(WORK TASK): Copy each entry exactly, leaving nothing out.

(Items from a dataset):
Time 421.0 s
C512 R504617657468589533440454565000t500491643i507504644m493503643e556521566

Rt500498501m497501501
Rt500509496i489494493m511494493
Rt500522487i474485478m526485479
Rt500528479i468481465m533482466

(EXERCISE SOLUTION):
Time 421.0 s
C512 R504617657468589533440454565000t500491643i507504644m493503643e556521566

Rt500498501m497501501
Rt500509496i489494493m511494493
Rt500522487i474485478m526485479
Rt500528479i468481465m533482466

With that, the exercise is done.